Cash flow from operations totaled $210.6 million during the first nine months of 2020, compared to cash flow from operations of $164.9 million during the same period a year ago. The increase in cash flow from operations was primarily due to the impact of changes in accrued expenses and lower cash taxes. Free cash flow generated during the first nine months of 2020 improved $83.4 million year-over-year to $143.7 million, from $60.3 million a year ago, due to an increase in cash flow from operations and a reduction in capital expenditures.

Cash and cash equivalents as of September 26, 2020 were $605.8 million, compared to $226.0 million as of December 31, 2019. Total debt as of September 26, 2020 was $1.767 billion, compared to $1.517 billion as of December 31, 2019.
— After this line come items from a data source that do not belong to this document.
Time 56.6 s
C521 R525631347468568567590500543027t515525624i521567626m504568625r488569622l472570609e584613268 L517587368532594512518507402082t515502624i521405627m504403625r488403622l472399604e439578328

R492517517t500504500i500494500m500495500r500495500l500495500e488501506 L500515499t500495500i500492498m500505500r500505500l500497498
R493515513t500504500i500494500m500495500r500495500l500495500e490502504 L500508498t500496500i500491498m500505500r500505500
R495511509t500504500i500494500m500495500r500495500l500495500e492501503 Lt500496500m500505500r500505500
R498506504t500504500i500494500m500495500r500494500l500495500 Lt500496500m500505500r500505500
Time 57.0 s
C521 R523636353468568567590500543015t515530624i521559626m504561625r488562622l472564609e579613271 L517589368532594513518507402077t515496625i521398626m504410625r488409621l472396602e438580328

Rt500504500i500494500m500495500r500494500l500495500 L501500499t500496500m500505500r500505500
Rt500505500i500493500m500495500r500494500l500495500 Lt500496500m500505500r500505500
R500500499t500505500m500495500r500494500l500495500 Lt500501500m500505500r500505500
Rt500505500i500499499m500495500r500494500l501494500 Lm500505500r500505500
Total liquidity, including cash and cash equivalents and undrawn committed credit facilities, was a record $952.8 million as of September 26, 2020, compared to total liquidity of $554.5 million as of December 31, 2019.

2020 Outlook

While uncertainty remains elevated around COVID-19 and global macroeconomic conditions, based on continued strong operational performance and improved visibility the Company expects full year 2020 adjusted EBITDA between $435 million and $450 million. This outlook assumes, among other things, no significant changes in COVID-19 related operating restrictions or lockdowns during the fourth quarter.

For the full third quarter results, click here.

About JELD-WEN

JELD-WEN, founded in 1960, is one of the world’s largest door and window manufacturers, operating manufacturing facilities in 20 countries located primarily in North America, Europe and Australia. Headquartered in Charlotte, N.C., JELD-WEN designs, produces and distributes an extensive range of interior and exterior doors, wood, vinyl and aluminum windows and related products for use in the new construction and repair and remodeling of residential homes and non-residential buildings. JELD-WEN is a recognized leader in manufacturing energy-efficient products and has been an ENERGY STAR® Partner since 1998. Our products are marketed globally under the JELD-WEN® brand, along with several market-leading regional brands such as Swedoor® and DANA® in Europe and Corinthian®, Stegbar®, and Trend® in Australia.